9.3.12 Analyze the way in which a work of literature is related to the themes and issues of its
historical period. Example: Read selections that are connected to a certain period in
history, such as “The Legend of Sleepy Hollow” by Washington Irving and Our Town by
Thornton Wilder. Describe the role that the time period plays in these works and
analyze the author’s perspective on the period.
Many states, like Indiana, also have language learning standards for English as Second
Language learners at a variety of competency and grade levels (See examples at:
http://www.doe.state.in.us/lmmp/standards.html ).
MCREL (Mid-continent Research on Education and Learning) has developed similar
language arts standards and benchmarks based on a systematic analysis of several states’
academic standards.

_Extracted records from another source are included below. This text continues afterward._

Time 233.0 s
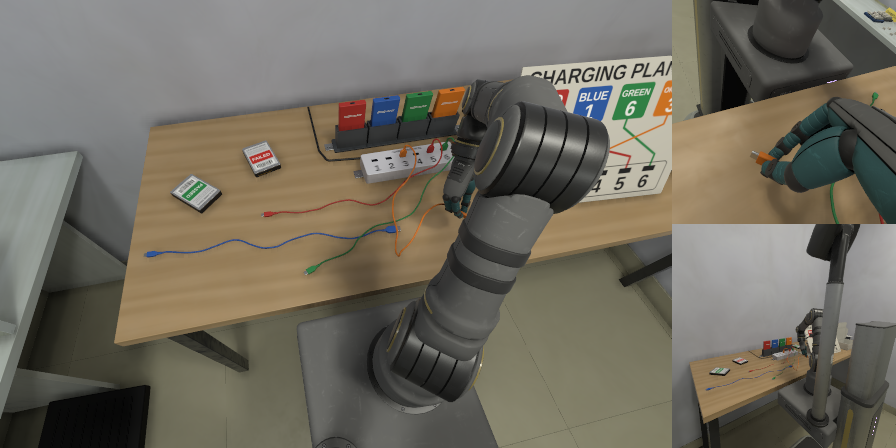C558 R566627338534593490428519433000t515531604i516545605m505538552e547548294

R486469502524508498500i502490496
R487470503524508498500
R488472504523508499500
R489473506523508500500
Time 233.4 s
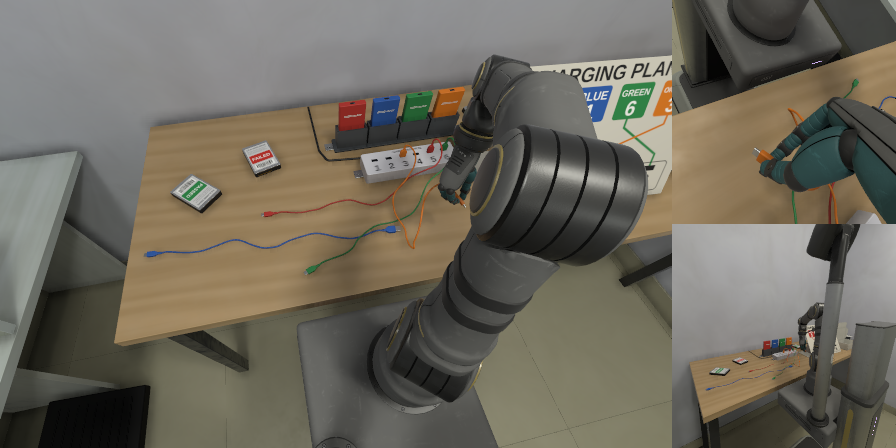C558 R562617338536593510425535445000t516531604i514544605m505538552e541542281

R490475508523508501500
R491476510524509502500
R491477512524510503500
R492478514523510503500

The standards provide typical expectations for grades K-12. These
standards and benchmarks may be found at:
http://www.mcrel.org/standards-benchmarks/docs/process-english.asp
In addition to standards for literary analysis, English teachers must also address standards for
reading comprehension, writing, and oral presentation.

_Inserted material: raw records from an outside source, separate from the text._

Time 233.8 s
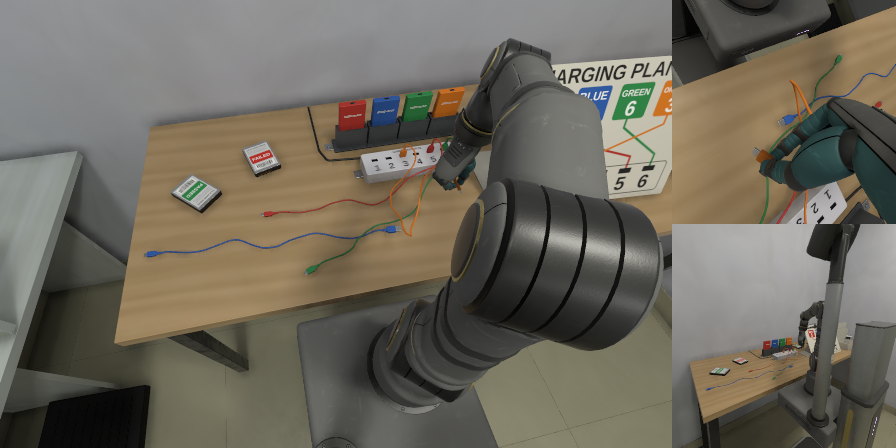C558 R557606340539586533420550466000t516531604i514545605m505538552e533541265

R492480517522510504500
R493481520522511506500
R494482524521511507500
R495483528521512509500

Young adult literature and assignments drawing from YA literature can be used as
vehicles for helping students achieve academic standards while at the same time helping to
develop a love of reading. In fact, during this time of heavy academic emphasis and testing,
assignments that draw upon literature relevant to students may be more important than ever for
developing and maintaining a love of reading.
Developing an Appreciation for Literature Along with Skills
According to Nilsen and Donnelson, a main goal of teaching literature is to elicit a response
from students so they can explore their own lives and improve their logical thinking skills (Nilsen
and Donnelson, 2005). Nilson and Donnelson discuss seven stages of literary appreciation an
individual who loves to read goes through during his or her life. Stages one through three
encompass the kindergarten through elementary years and involve:
1) (stage one) developing an early recognition of the pleasure and profit from printed words;
2) (stage two) learning to decode words becoming independent with print, and
3) (stage three) being able to lose oneself in books by the late elementary grades.
Stages four (finding oneself in books) and stage five (venturing beyond self) include the Jr. and
Sr. high student, and stages six (reading widely) and seven (aesthetic appreciation) are most
often associated with college students and adults.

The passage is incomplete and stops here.